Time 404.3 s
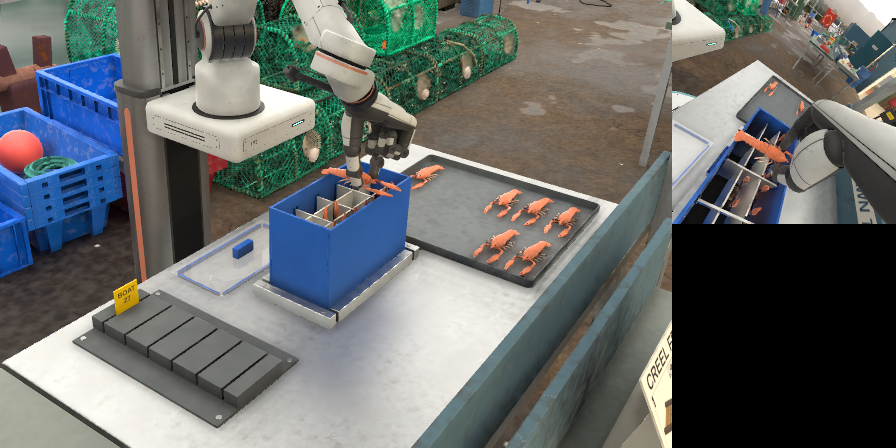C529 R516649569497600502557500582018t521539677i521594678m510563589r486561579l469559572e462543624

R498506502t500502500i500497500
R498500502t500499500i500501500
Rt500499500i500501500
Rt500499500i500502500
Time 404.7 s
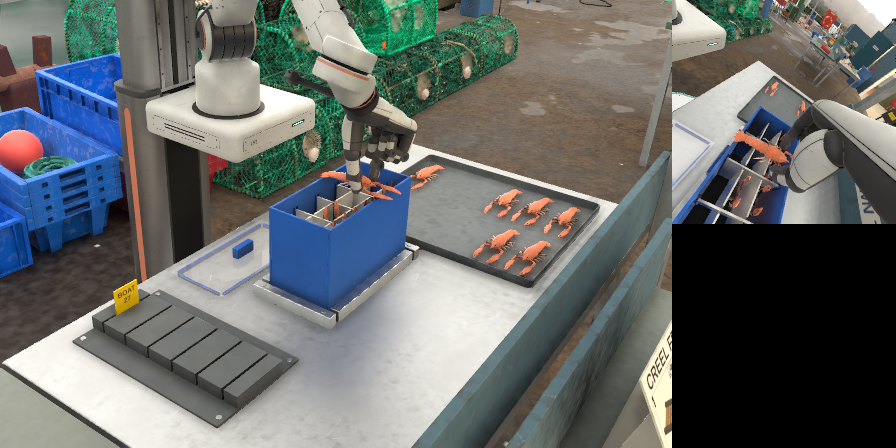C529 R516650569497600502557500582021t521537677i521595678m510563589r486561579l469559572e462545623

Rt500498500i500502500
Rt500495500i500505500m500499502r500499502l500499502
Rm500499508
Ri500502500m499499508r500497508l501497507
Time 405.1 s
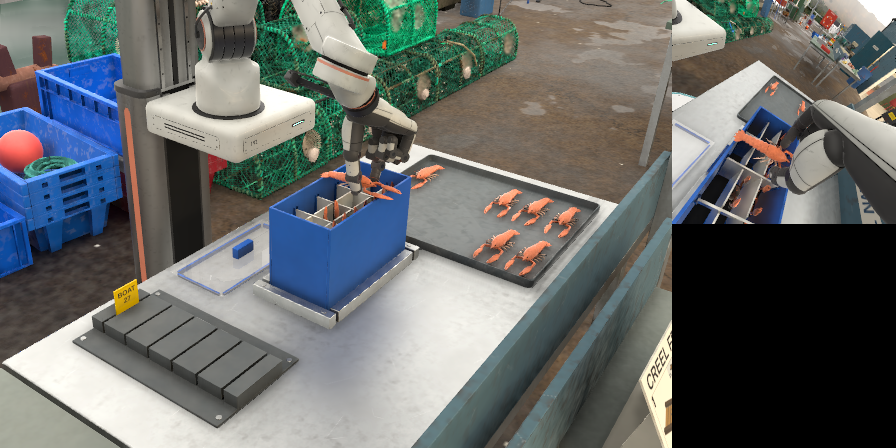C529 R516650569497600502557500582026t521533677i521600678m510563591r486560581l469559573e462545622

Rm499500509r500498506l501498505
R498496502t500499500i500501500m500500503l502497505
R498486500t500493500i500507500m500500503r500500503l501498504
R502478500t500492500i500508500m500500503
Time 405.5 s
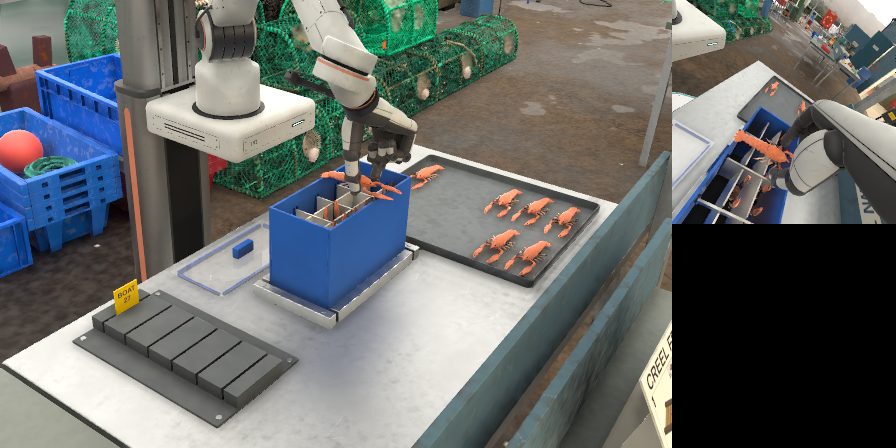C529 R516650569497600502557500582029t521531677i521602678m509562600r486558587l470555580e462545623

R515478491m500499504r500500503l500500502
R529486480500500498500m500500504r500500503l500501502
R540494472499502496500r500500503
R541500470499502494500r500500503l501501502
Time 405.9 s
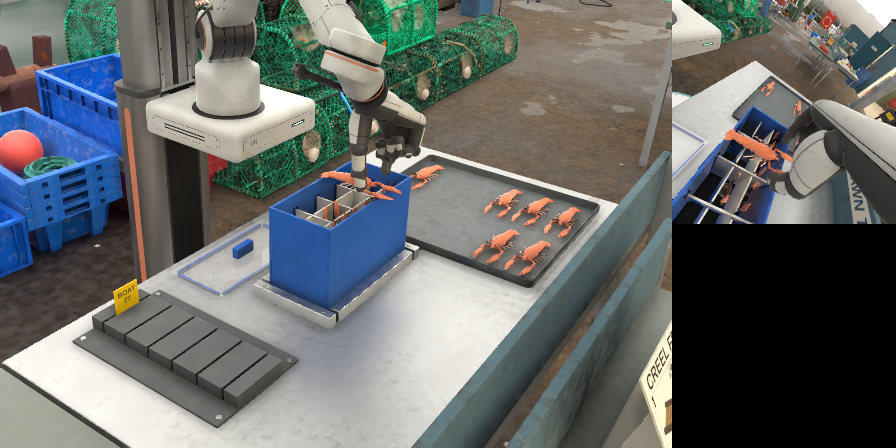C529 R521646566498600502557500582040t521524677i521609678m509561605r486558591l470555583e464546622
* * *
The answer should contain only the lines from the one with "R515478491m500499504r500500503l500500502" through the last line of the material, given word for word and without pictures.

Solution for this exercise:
R515478491m500499504r500500503l500500502
R529486480500500498500m500500504r500500503l500501502
R540494472499502496500r500500503
R541500470499502494500r500500503l501501502
Time 405.9 s
C529 R521646566498600502557500582040t521524677i521609678m509561605r486558591l470555583e464546622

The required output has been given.